Yesterday President George Bush declared Friday, September 16 a national day of prayer and remembrance for the victims of Hurricane Katrina. After hearing that the federal bill for Katrina's aftermath is predicted to head toward $200 billion, Pundita's first thought was to call for the final, nuclear measure: The Taco Bell Solution.

For those too lazy to use the Google search engine on this blog, that awful measure is to herd all concerned Washington players into one place, not allow them out until they have screwed their heads back on straight, and commandeer Taco Bell to deliver breakfast, lunch and dinner for however long it takes.

But not being a mean person by nature, and in light of the scope of the tragedy, I've downgraded to calling for a national day of thinking.

Just a few months ago, ahead of the G8 meeting in Gleneagles, contingents of columnists worked themselves into fits about corruption in African governments.

So we really need to stop and think, in a very graphic detailed way, about what the state and local governments of Louisiana and Mississippi can do with a huge windfall coming their way. Government in those US states have much in common with many governments in perpetually poor countries.

Corruption is just one factor to consider when spreading around hundreds of billions without draconian oversight. We just got through a transportation bill that was laden with so much pork it oinked. The question is how much pork would attach to a $200 billion spending spree.

I think Congress needs to realize that they could double or treble the spending and this would not stop questions about how a major American city got into the position it did. No amount of guilt money will halt the questions.

We also need to think about something called the future. Yesterday Scott McClellan passed along the White House argument that the yearly bill for Medicare is much larger than a "one time" payment for Katrina. The logic is that no matter what the bill the United States economy can absorb a once-in-a-lifetime whopping payment rather easily.

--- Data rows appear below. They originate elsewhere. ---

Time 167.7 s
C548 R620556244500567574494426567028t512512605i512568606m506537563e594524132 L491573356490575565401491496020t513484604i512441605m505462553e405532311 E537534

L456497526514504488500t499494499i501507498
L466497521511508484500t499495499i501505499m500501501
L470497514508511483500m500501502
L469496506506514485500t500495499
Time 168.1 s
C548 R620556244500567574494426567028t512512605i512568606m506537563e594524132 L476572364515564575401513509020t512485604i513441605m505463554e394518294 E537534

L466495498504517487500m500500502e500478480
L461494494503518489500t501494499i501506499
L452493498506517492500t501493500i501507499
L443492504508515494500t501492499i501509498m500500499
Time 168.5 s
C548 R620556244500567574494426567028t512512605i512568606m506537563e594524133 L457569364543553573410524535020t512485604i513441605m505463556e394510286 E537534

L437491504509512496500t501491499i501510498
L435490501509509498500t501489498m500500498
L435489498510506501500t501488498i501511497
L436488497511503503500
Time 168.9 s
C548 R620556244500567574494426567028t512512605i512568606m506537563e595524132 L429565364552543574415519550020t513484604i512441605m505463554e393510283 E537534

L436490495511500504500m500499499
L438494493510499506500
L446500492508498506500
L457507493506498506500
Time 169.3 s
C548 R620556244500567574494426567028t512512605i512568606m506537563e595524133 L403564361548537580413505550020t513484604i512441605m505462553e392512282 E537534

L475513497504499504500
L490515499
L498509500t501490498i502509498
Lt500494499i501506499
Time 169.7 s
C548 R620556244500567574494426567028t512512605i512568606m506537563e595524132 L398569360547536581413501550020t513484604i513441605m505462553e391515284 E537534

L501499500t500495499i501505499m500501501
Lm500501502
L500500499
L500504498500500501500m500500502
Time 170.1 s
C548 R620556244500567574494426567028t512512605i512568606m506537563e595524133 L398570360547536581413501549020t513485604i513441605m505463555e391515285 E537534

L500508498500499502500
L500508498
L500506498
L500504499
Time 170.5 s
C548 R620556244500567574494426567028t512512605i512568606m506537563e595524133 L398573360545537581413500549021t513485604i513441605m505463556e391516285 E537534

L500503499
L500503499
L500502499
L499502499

The logic assumes the rest of this hurricane season, flu season, next hurricane season, weather patterns signaling drought, tinder dry forests, faults in the earth, a major infrastructure system and America's enemies won't spring a surprise.

In short, there is nothing but hope backing the assumption that lightning won't strike twice. Perhaps that is why President Bush called for a national day of prayer: he saw the estimates of the one time bill for reconstruction and relief, and hopes there won't be a second time bill anytime soon.

But I think the most important thinking on a day reserved for thought should be in the area of community preparedness. Doug Duncan went a little over the top, but I don't think he was trying to score political points when he called for a review of Greater Washington DC's disaster planning in the wake of Katrina.

Two reminders from Katrina: hurricanes can zig on a dime and hit regions that never before experienced catastrophic flooding, and at virtually the same time devastate a large region. So even with the best federal assistance program, regions anywhere near a coastline should be prepared to fend for themselves for at least 72 hours without outside help.
Top Washington area elected officials conferred [September 8] by conference call, at the request of Montgomery County Executive Doug Duncan, to begin re-evaluating and strengthening emergency plans in light of concerns about the federal response to Hurricane Katrina in the Gulf region. The conference call was organized by the Metropolitan Washington Council of Governments (COG).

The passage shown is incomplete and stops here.